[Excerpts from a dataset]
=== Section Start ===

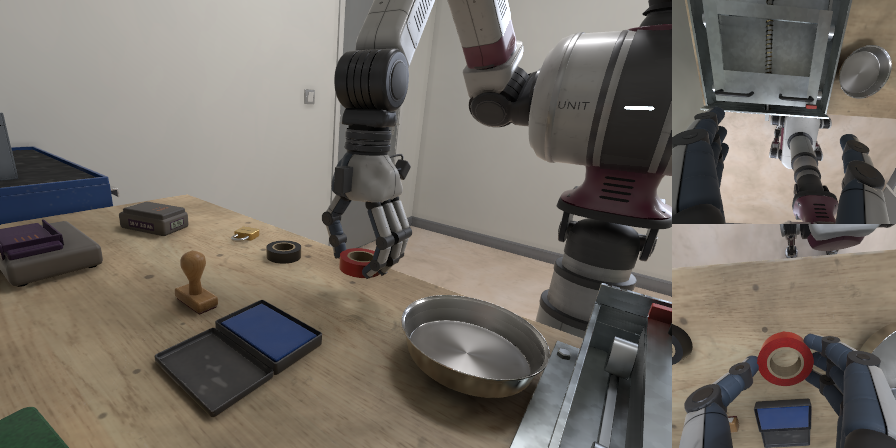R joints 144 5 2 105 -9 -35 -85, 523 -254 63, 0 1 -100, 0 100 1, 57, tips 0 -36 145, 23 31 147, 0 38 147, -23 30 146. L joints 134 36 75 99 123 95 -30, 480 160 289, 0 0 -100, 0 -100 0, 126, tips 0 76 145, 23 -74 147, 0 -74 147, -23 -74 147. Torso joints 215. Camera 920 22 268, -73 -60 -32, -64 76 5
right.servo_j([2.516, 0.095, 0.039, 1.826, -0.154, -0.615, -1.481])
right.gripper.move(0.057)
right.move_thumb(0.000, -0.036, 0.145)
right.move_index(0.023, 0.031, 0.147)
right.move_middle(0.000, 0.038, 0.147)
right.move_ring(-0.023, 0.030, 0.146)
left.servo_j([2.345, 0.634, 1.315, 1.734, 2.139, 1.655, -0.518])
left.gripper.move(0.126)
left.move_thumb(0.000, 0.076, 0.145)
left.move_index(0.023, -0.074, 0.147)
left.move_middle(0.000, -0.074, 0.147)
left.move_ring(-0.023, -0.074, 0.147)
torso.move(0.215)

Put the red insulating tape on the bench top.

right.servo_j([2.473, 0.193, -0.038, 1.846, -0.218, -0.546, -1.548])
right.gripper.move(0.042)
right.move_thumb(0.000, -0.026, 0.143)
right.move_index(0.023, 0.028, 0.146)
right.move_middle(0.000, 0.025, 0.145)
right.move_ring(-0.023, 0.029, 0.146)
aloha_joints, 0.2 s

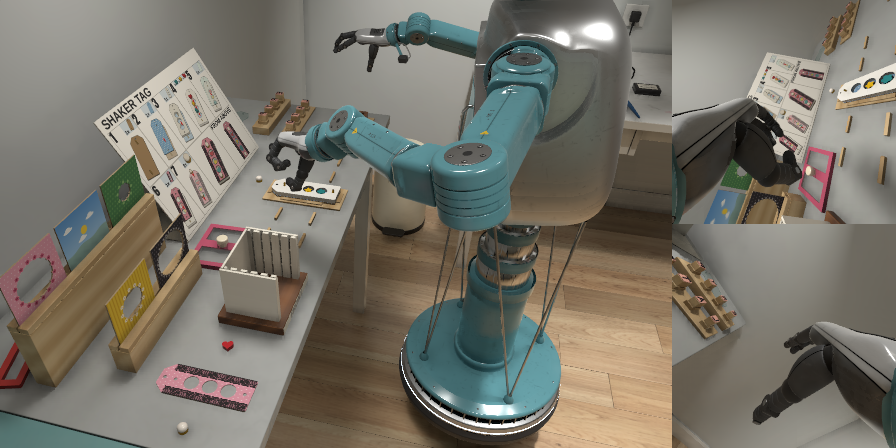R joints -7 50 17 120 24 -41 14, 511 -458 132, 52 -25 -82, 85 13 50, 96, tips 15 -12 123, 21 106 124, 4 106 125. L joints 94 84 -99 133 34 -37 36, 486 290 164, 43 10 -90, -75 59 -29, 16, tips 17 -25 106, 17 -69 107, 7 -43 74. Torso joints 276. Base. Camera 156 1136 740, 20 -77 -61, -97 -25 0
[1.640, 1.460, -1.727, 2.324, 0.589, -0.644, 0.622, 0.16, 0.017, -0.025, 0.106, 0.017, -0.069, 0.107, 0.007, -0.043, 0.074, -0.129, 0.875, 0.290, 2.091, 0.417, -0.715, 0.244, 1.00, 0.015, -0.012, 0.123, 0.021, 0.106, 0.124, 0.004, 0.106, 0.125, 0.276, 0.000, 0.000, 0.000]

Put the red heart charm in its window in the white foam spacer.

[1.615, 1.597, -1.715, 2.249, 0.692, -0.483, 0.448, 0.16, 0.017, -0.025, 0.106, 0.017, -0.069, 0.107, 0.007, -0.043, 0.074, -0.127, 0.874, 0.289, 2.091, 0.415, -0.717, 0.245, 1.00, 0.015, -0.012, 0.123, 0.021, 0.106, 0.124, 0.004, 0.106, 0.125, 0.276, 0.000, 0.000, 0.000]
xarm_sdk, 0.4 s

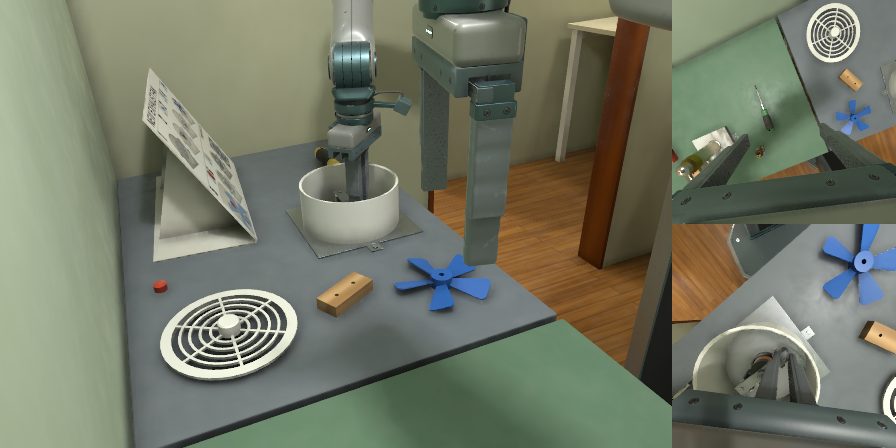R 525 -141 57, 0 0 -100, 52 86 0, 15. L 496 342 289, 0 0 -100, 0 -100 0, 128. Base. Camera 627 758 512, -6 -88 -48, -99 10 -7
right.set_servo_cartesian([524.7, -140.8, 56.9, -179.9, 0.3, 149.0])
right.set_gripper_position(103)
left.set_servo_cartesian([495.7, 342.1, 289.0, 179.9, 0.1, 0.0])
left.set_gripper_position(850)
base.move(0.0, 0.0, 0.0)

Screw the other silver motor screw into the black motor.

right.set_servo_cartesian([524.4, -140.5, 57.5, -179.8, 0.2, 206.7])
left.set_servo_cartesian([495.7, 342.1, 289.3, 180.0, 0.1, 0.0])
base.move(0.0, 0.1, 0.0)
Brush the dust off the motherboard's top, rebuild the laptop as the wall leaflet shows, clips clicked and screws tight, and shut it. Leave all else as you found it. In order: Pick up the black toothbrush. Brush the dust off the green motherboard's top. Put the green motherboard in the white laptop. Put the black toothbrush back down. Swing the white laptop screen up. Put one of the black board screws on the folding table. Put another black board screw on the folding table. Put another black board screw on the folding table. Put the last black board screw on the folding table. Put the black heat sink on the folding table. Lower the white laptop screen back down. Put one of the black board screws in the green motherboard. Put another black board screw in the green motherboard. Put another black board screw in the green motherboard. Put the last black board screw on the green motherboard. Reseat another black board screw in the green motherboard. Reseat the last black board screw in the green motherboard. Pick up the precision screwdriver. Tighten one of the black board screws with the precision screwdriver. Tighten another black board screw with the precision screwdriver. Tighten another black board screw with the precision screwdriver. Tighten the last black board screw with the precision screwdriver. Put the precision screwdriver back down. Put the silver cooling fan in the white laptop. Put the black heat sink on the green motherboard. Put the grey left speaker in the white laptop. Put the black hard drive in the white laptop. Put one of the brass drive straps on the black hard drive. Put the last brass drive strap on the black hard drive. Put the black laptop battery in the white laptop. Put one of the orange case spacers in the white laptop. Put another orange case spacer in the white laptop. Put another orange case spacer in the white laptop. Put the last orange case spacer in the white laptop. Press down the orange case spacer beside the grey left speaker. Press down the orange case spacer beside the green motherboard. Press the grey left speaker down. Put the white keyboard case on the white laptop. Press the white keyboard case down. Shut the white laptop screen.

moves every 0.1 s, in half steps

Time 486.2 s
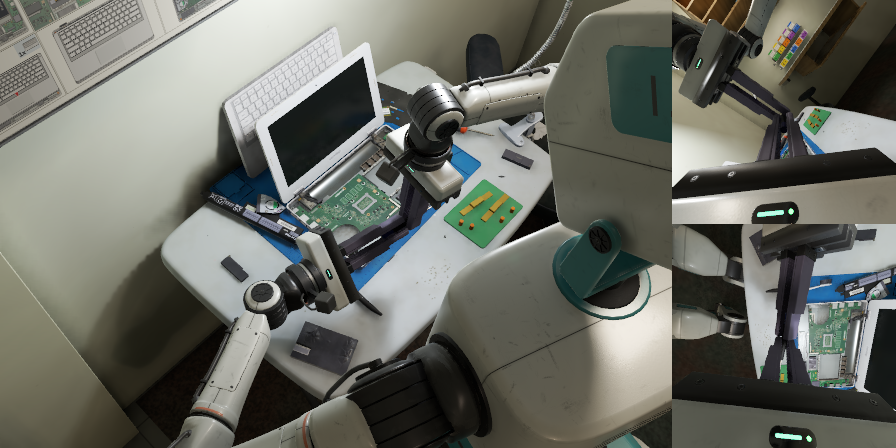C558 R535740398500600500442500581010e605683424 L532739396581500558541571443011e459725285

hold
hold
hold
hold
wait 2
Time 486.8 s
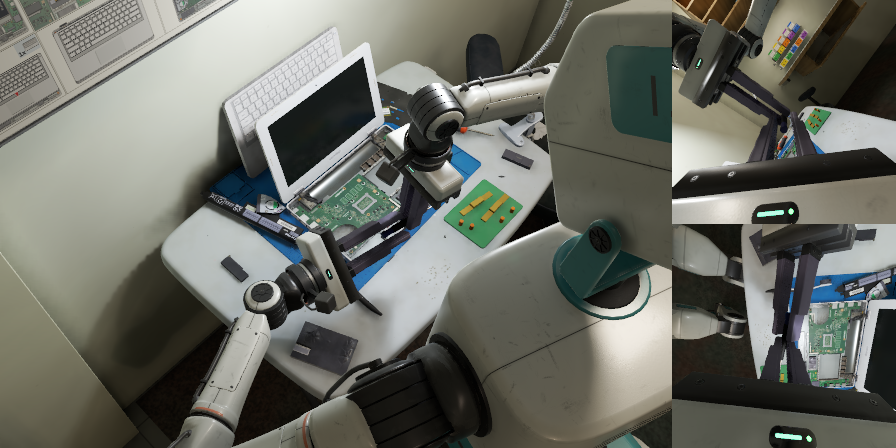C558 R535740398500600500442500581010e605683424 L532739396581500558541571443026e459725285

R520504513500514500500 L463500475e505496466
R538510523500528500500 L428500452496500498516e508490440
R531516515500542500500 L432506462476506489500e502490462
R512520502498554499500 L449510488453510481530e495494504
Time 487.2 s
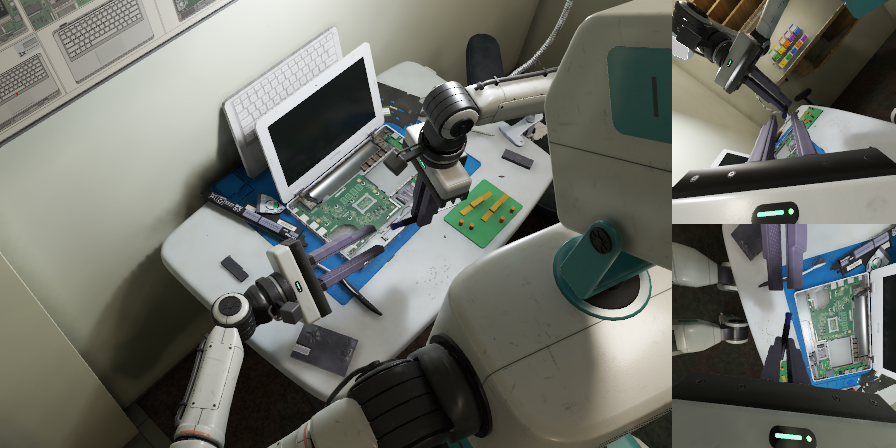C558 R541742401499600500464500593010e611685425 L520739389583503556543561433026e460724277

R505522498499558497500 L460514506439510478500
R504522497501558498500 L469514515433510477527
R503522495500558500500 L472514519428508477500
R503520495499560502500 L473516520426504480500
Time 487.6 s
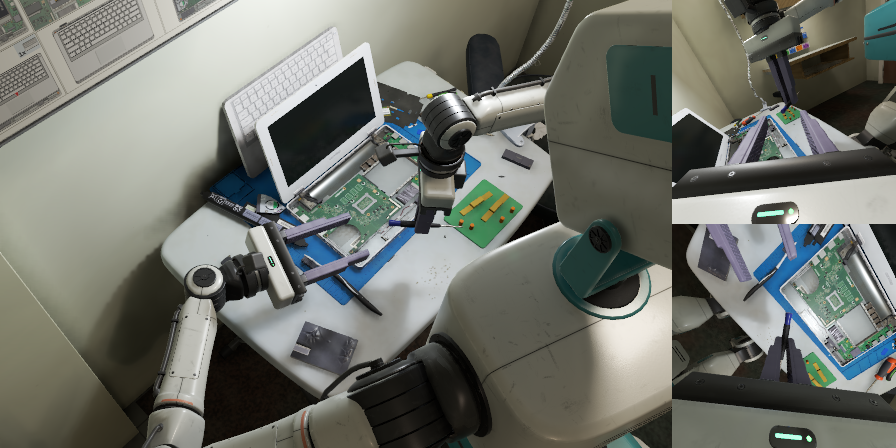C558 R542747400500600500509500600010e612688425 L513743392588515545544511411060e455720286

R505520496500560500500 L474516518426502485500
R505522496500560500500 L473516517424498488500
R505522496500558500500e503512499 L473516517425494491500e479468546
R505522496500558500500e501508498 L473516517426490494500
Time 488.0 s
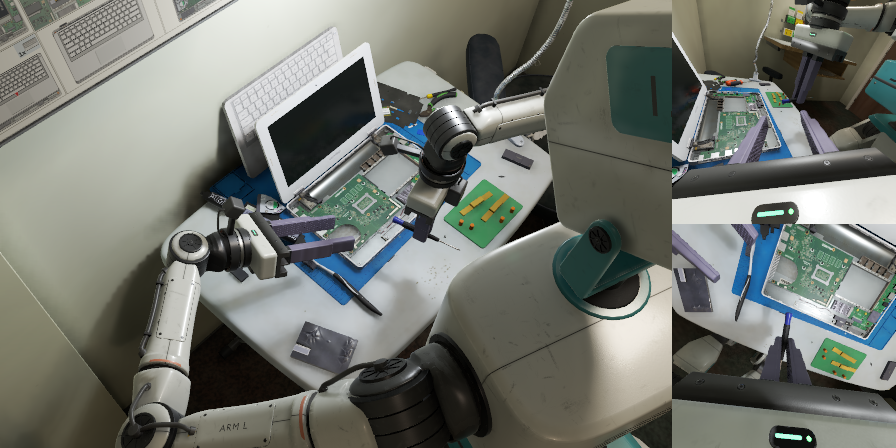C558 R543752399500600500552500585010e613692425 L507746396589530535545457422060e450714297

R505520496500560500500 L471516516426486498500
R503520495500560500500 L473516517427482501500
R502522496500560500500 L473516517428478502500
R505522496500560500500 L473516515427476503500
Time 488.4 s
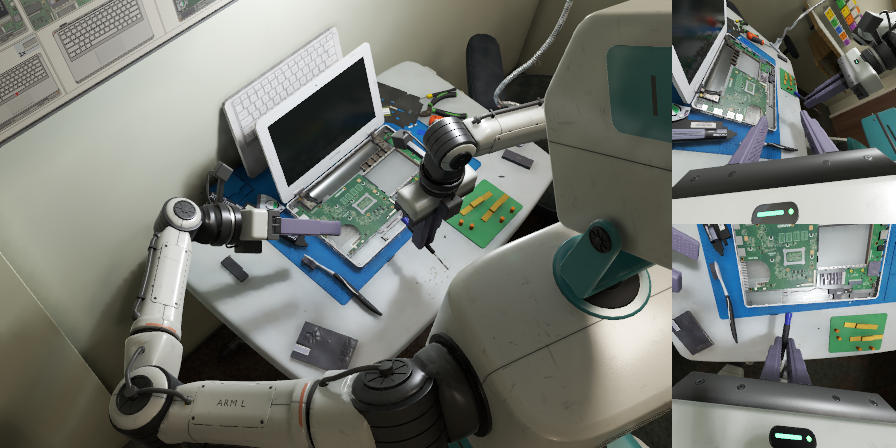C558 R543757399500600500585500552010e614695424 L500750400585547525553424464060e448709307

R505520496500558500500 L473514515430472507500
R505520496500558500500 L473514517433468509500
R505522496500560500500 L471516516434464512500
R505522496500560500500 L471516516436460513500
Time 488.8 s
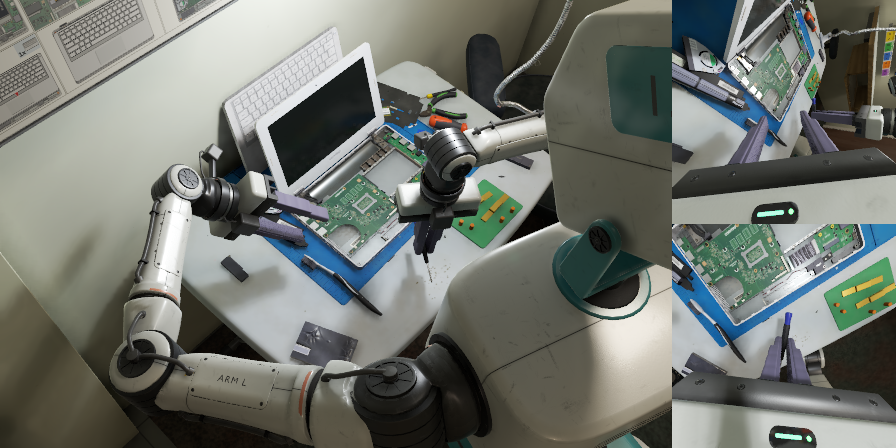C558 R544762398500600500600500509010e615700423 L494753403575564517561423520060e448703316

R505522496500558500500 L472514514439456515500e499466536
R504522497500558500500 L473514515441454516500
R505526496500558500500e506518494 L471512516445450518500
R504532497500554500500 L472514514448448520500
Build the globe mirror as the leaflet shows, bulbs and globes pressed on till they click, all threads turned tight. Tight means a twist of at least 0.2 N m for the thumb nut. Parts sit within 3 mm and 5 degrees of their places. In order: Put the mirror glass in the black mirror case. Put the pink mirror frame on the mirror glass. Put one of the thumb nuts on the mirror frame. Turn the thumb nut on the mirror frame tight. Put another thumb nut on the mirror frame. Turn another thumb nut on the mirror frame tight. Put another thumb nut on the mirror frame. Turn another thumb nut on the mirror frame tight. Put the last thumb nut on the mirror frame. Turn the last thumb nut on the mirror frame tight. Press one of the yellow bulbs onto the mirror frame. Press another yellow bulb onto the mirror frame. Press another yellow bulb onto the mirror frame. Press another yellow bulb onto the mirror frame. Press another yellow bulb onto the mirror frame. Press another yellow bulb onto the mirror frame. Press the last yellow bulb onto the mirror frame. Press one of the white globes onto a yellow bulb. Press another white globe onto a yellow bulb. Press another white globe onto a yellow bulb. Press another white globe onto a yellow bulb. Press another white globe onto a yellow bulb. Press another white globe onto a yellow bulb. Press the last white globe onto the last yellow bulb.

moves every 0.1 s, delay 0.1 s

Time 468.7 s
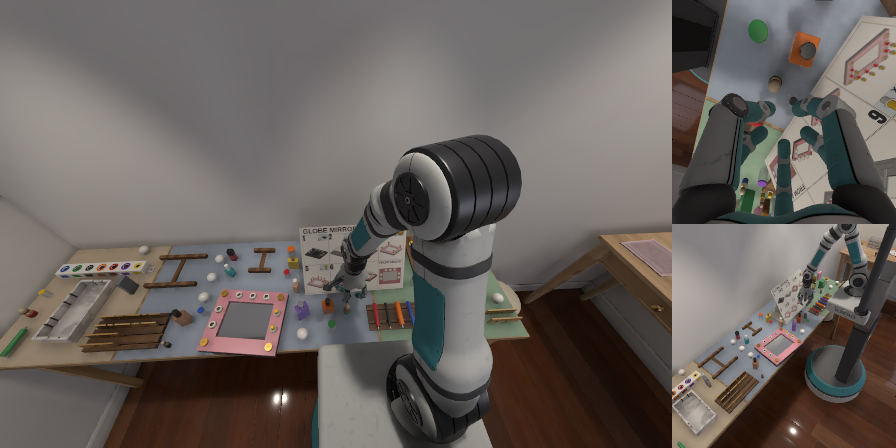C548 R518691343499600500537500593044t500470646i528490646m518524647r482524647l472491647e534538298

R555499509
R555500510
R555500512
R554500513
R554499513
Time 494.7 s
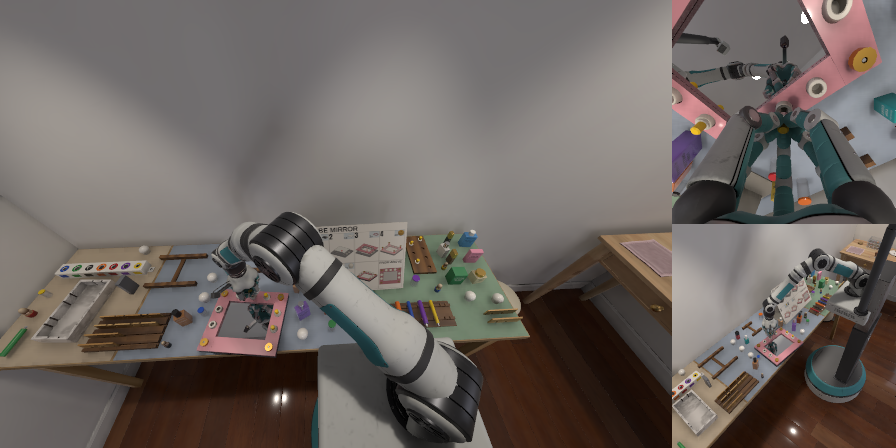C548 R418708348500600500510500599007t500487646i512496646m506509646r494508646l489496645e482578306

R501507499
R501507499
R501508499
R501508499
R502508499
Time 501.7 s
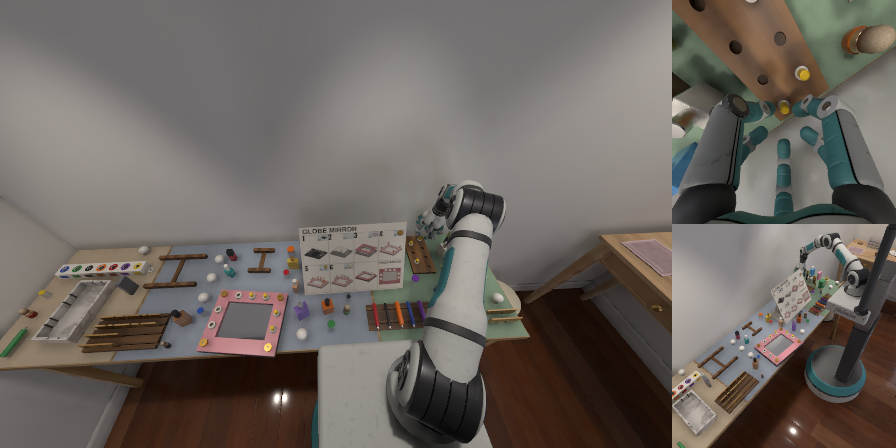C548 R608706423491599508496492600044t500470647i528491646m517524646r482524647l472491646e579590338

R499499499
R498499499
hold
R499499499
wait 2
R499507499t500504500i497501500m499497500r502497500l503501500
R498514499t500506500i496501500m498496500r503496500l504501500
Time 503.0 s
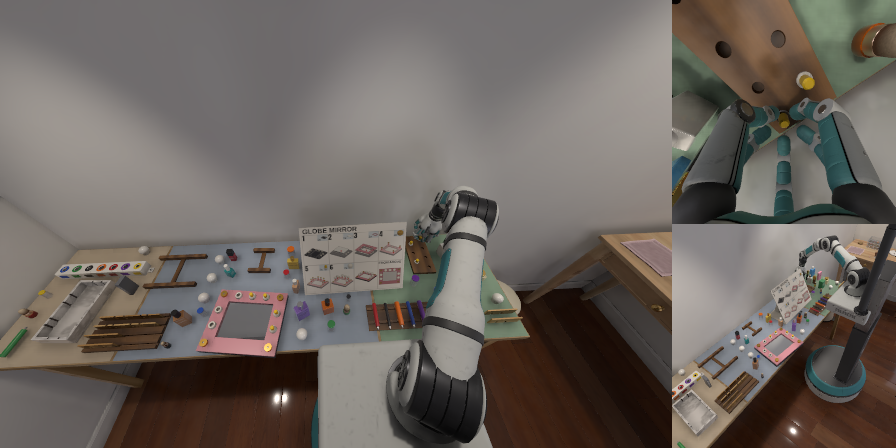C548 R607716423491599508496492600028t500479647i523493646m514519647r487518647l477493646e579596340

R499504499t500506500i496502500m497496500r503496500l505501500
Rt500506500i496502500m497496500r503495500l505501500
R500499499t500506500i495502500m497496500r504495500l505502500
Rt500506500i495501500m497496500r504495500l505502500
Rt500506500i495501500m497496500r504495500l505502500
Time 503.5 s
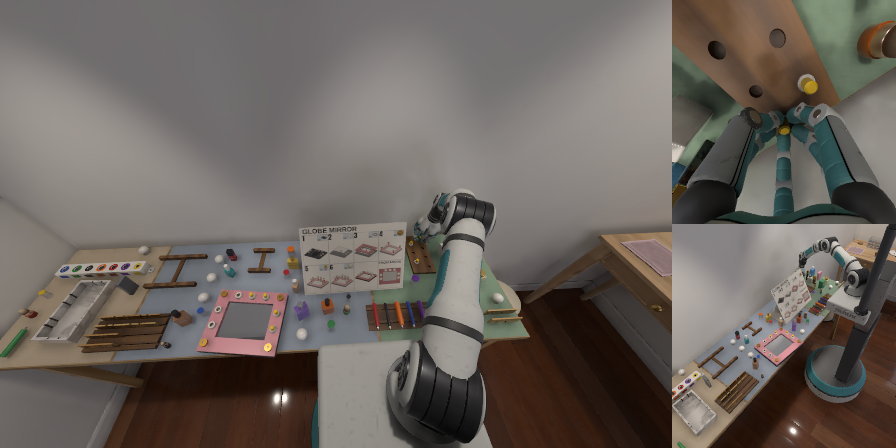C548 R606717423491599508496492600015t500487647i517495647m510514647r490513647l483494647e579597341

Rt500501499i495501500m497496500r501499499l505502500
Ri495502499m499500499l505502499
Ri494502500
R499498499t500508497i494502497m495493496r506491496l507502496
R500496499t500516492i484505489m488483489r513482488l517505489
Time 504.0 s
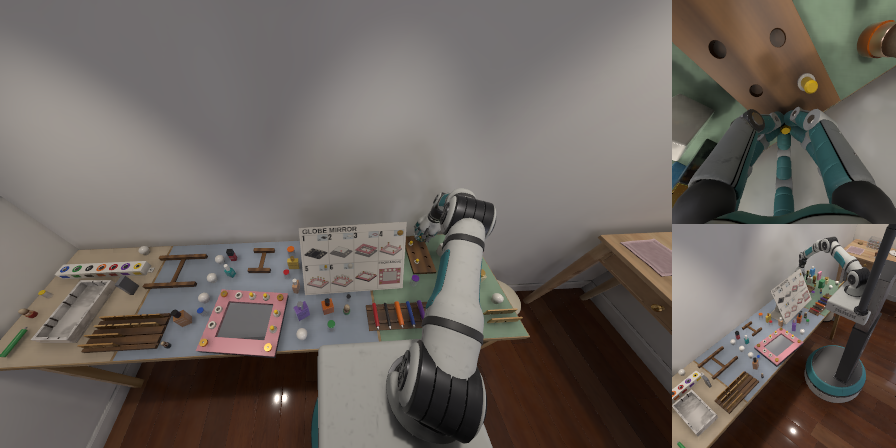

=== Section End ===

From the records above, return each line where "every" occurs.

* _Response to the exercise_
moves every 0.1 s, in half steps
moves every 0.1 s, delay 0.1 s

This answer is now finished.